First apologies in advance for sometimes criticizing heterodox economists more but needless to say, such criticisms are of a totally different nature than criticisms of mainstream economists.

Anyway, I am surprised at why Keen mixes accounting identities, especially when it involves banks in the analysis. In the new article, Keen has an equation:

 Bank lending p.a. = Nominal GDP growth / Velocity of Money + Government Deficit + Trade Surplus

I don’t get this. The correct sectoral balances equation (in a simplified three-sector setting) is:

Net Lending = Government Deficit + Current Account Balance of Payments

Here, net lending is that of the private sector. The terminology net lending is something national accountants use, while Wynne Godley used NAFA  — net accumulation of financial assets which means a slightly different thing in national accounts, but this point is irrelevant here.

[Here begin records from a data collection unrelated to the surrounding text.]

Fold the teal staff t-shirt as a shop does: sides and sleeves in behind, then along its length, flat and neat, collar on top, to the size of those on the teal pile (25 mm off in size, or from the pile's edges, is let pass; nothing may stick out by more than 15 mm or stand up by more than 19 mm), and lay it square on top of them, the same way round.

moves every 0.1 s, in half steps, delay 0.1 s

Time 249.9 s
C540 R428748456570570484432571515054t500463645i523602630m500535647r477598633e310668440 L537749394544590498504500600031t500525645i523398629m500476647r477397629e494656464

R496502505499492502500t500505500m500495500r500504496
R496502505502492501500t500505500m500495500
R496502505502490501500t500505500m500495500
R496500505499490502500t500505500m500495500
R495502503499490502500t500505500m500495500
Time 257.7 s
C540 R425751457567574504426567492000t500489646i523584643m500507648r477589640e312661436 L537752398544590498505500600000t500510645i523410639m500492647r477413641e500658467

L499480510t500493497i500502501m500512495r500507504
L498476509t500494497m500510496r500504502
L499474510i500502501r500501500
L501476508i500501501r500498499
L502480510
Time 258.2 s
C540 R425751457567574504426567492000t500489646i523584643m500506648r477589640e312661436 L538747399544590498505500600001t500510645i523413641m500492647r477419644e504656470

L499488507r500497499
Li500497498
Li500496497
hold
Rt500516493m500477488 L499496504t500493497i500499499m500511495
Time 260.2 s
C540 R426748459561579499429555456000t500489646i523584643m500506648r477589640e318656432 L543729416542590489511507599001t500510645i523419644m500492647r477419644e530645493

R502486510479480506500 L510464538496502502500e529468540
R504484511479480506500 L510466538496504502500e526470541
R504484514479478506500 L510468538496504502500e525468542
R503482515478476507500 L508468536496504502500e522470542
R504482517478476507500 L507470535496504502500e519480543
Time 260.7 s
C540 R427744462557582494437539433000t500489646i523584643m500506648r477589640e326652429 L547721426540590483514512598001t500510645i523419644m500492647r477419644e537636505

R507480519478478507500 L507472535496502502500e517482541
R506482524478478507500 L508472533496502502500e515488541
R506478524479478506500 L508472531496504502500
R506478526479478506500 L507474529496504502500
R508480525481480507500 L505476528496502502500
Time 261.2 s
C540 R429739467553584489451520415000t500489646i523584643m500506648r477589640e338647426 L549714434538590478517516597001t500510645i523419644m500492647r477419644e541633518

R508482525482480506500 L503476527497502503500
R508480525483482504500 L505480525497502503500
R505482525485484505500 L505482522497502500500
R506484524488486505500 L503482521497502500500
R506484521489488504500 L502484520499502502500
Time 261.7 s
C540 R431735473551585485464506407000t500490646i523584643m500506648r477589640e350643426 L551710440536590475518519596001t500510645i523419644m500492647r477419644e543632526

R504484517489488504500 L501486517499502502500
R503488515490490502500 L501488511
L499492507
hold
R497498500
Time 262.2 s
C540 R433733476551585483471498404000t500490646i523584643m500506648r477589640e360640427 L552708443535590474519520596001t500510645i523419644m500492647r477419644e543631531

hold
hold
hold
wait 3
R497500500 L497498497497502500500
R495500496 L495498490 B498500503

Keen’s equation seems to mix many things and it has a term for GDP growth which actually needs a model and is not something that can be derived from an accounting identity. Morever, Keen seems to forever blur bank lending and lending in general and hopefully he gets these things right in the future. The hidden assumption in Keen’s models —something which has been pointed out by Nick Edmonds — is that non-bank lending has no effect on aggregate demand which (the assumption) doesn’t make sense.

The original sectoral balances identity was used by Wynne Godley with a behavioural model around it, although he started building his models when he realized in the 70s that the accounting identity itself is a great revelation. And a narrative around the three balances makes a good story especially for telling a story about future scenarios and so on.

Keen, on the other hand has a relation which is not really an identity but a behavioural equation. By itself there’s nothing wrong but given his mixing things up, it really ends up adding confusions. Keen’s blog title uses the phrase “arithmetic” which simply means a manipulation of numbers but has an equation which is more than arithmetic. Reading his article suggests that he has improved the sectoral balances to take into account bank lending. But the sectoral balances equation is an identity even if banks exists. And Keen seems to derive his equation as if it were an accounting identity.

Again goes on to show, it is highly important in macroeconomics to know flow of funds properly.